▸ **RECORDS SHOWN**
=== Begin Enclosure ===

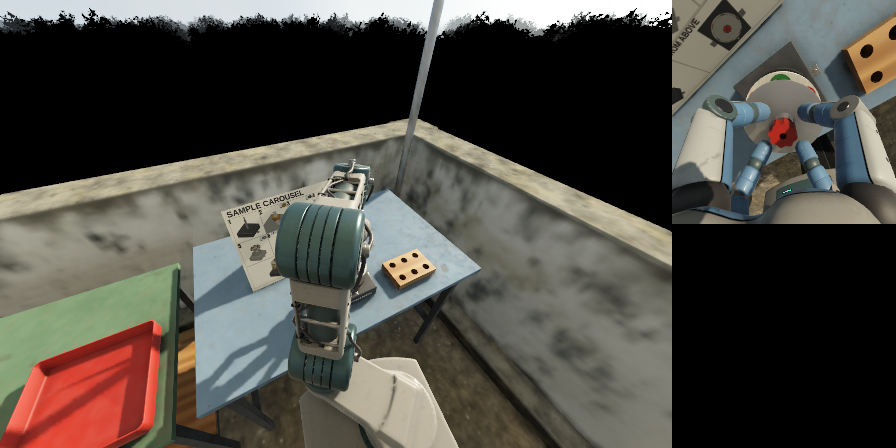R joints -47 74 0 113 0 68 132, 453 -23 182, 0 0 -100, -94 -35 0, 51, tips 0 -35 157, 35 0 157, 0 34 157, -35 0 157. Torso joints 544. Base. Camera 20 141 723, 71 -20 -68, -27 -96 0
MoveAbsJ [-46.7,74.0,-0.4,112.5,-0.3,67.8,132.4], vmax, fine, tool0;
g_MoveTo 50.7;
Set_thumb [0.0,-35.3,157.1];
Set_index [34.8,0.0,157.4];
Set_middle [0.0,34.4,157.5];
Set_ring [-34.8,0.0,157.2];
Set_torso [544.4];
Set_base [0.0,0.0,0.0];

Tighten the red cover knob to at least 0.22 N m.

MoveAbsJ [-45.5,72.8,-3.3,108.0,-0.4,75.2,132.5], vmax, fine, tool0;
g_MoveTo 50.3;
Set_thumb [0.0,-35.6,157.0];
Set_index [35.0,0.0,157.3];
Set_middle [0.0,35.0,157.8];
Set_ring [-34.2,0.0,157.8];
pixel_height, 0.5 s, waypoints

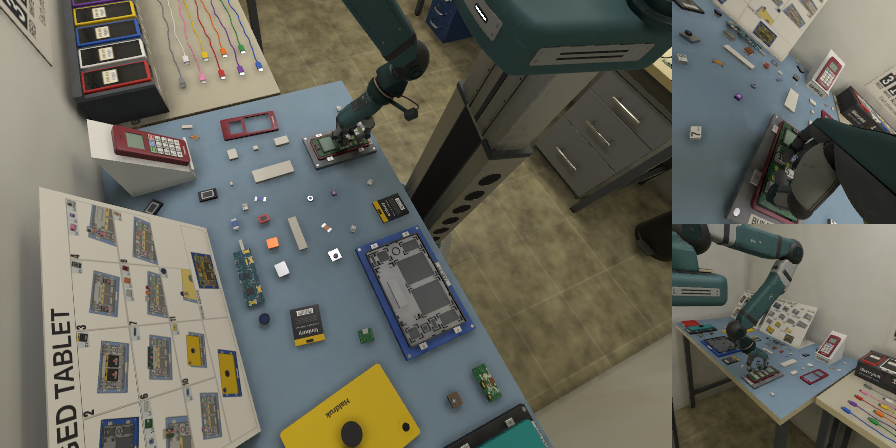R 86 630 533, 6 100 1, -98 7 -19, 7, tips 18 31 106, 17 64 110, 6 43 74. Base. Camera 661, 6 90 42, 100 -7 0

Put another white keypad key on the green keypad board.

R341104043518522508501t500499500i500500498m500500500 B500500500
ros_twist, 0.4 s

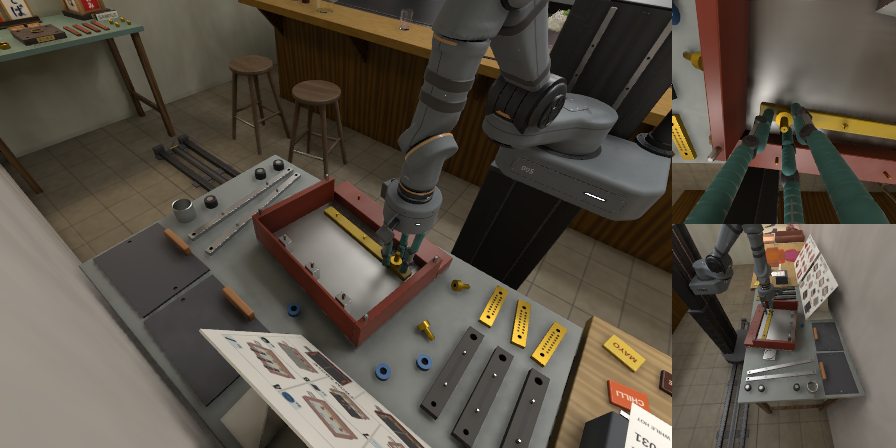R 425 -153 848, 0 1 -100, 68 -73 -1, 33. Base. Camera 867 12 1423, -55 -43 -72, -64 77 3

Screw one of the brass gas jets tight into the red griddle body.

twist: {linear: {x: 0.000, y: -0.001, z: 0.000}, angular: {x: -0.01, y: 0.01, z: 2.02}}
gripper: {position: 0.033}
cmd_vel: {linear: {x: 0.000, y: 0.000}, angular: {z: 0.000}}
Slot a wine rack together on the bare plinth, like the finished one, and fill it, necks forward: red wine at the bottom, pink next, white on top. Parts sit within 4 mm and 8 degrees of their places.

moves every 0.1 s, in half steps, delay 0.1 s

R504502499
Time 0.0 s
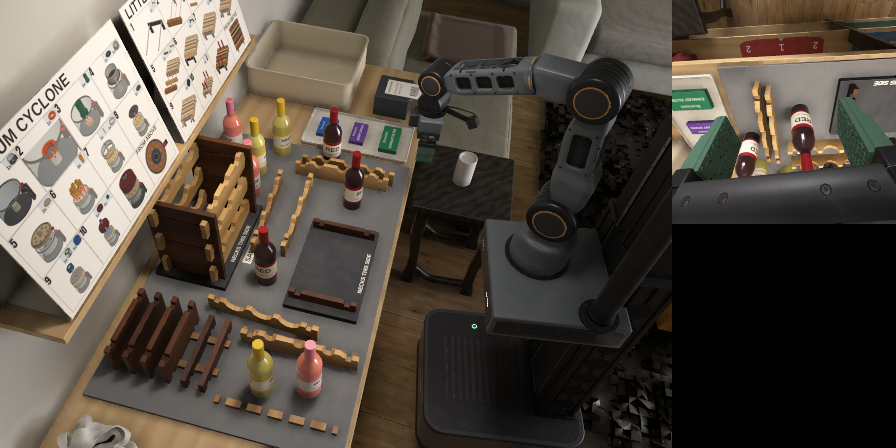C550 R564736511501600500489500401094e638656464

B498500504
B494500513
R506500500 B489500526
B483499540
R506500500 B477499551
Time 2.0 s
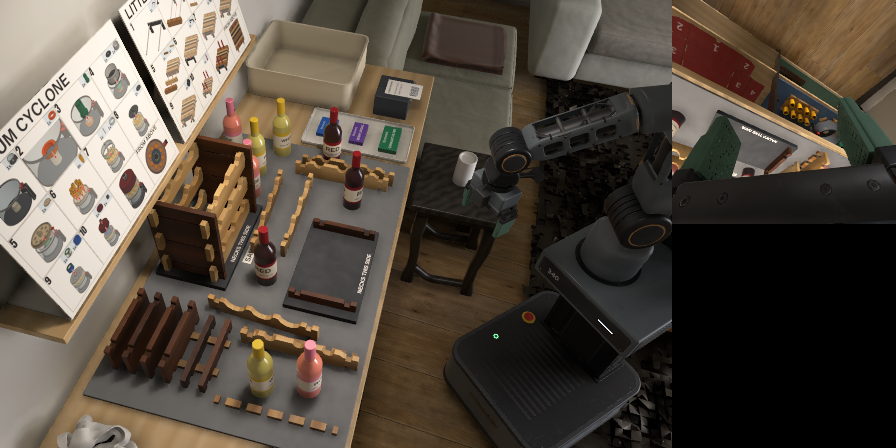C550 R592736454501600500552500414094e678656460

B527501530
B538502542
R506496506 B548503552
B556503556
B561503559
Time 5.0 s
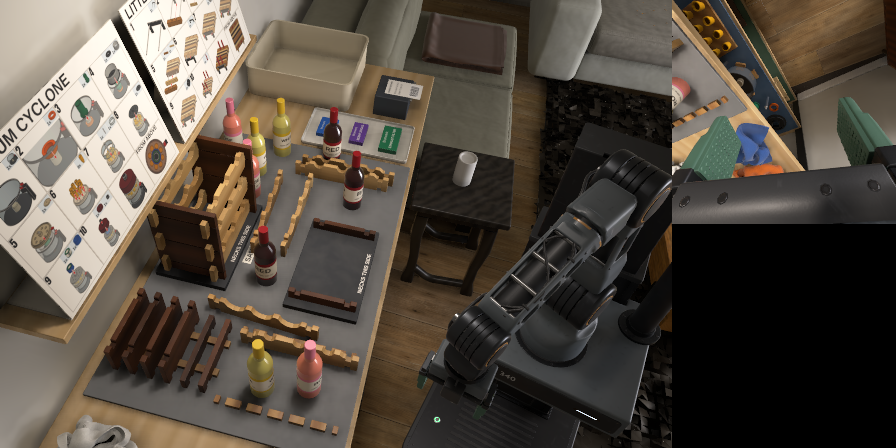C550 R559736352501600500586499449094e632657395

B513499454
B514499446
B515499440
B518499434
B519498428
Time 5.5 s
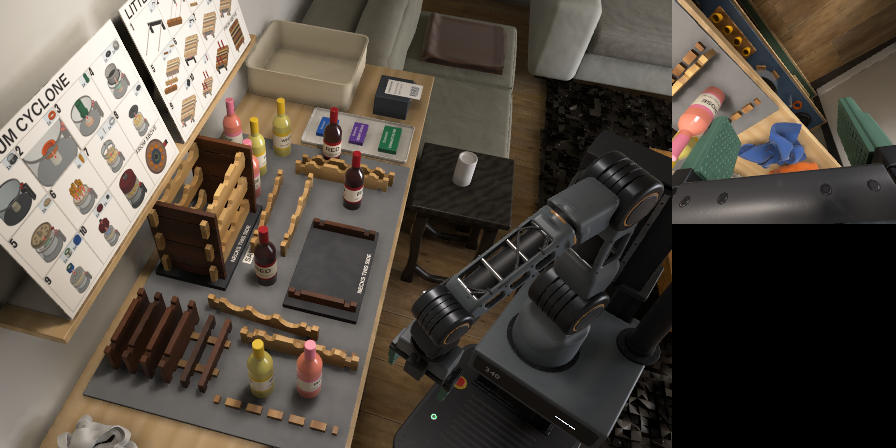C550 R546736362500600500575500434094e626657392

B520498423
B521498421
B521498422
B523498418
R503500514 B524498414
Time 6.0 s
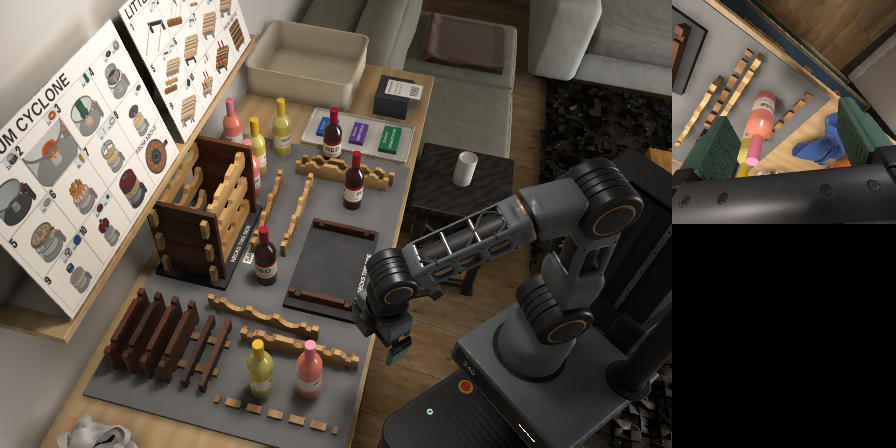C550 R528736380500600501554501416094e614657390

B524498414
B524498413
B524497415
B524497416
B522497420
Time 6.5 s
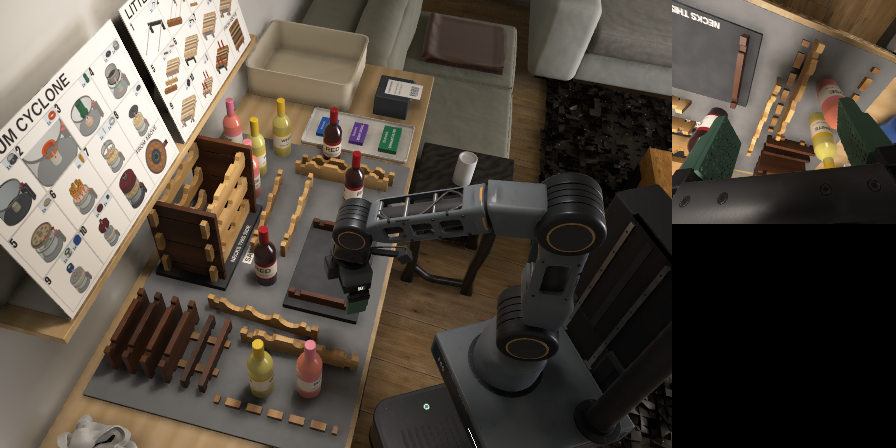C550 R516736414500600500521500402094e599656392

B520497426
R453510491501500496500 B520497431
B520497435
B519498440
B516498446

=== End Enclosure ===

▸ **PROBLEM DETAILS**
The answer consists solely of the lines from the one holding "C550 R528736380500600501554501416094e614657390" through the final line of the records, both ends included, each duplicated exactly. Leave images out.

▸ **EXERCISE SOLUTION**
C550 R528736380500600501554501416094e614657390

B524498414
B524498413
B524497415
B524497416
B522497420
Time 6.5 s
C550 R516736414500600500521500402094e599656392

B520497426
R453510491501500496500 B520497431
B520497435
B519498440
B516498446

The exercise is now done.